Jo Moir, Political Editor

Analysis - Nicola Willis has put her money where her mouth is and reduced her Budget's operating allowance for a third year running.
For years, the Finance Minister has been relentless in her criticism of the previous minister, Grant Robertson, and his extensive operating allowances - $5.9 billion in 2022 and $4.8b in 2023 - promising to rein in spending and prioritise fiscal discipline.
In her first Budget in 2024 she told reporters in the lock-up that she was "weaning off the addiction to spending" that Robertson had created over six years of a Labour government.
At that year's Budget, an operating allowance of $3.5b had been forecast, which was ultimately reduced by $300 million to $3.2b.
Last year the slashing was even more aggressive when a forecast $2.4b allowance was chopped in half by her pre-Budget speech to just $1.3b - a reduction of $1.1b.
And on Wednesday the Prime Minister delivered the news for her, telling a Business NZ audience in Auckland that the forecast $2.4b allowance had been nudged down by $300m to $2.1b.
Those operating allowances are tight, but critics will find it difficult to describe them as austerity, especially with the likes of the Taxpayers' Union arguing the number should be closer to zero.
Singing from that same songsheet traditionally is the ACT Party. When leader David Seymour was asked at Parliament on Wednesday whether he would have liked the cuts to go further, he said his aim would have been a "less than zero" Budget.

"Speaking as the ACT leader, yeah, I think we need to be a lot tougher on reducing the deficit and reducing government spending, but also speaking as the Deputy Prime Minister, I'm proud to be part of this government and I know that we wouldn't have made the level of savings we have [without ACT]."
Seymour said the savings had ACT's fingerprints all over them and his ministers were the ones at the Cabinet table putting pressure on the coalition to make "careful use of taxpayer money".
Willis told RNZ on Wednesday that if it weren't for the fuel crisis her operating allowance reduction would be larger and more in tune with the cuts seen last year.
"It is the case that without the fuel crisis, yes, we may have been able to have an even tighter allowance, but my view is that we have achieved a great deal by reducing our forecast operating allowance, ensuring that we're building up buffers for the future, keeping New Zealand financially secure."
The buffers are needed more than ever given the increasingly volatile world countries are operating in, where in the space of a few weeks a US-Israel attack on Iran can shoot petrol prices at the pump in New Zealand beyond $3 a litre.
That's required unexpected support packages that are already chewing up some of the operating allowance put aside for this year's Budget to the tune of hundreds of millions of dollars.

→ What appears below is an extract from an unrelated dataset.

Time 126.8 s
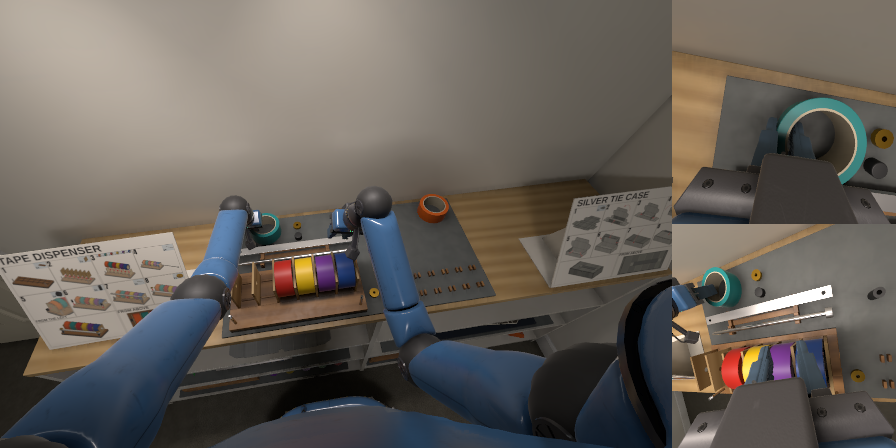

While the operating allowance restraint speaks direct to Willis' narrative over the past two-and-a-half years, this year's Budget is accommodating a $2.2b increase on what was forecast for capital expenditure - up from $3.5b to $5.7b.
Christopher Luxon addressed that increase, saying "the recent crisis has acted as a timely reminder that significant levels of capital investment will be required in the coming years".
But he also signalled it didn't reflect a "permanently higher rate of borrowing" and that in the years ahead a balance would be found between saving and borrowing.
Seymour also defended the increased capital spend saying it was to deal with "things that are yet to be announced, that I think are significant and timely investment", adding that in later years in the fiscal cycle the capital expenditure would reduce.
While Budgets are drastically impacted by global and national events and disasters - think the Christchurch earthquakes, the Covid-19 pandemic, or the ongoing fuel crisis - they're also shaped by individual government's political decisions.
Willis will be commended by many for slashing the operating allowances at each of her Budgets to date, but remains open to criticism from other quarters about both what the coalition cut and continues to prioritise spending on.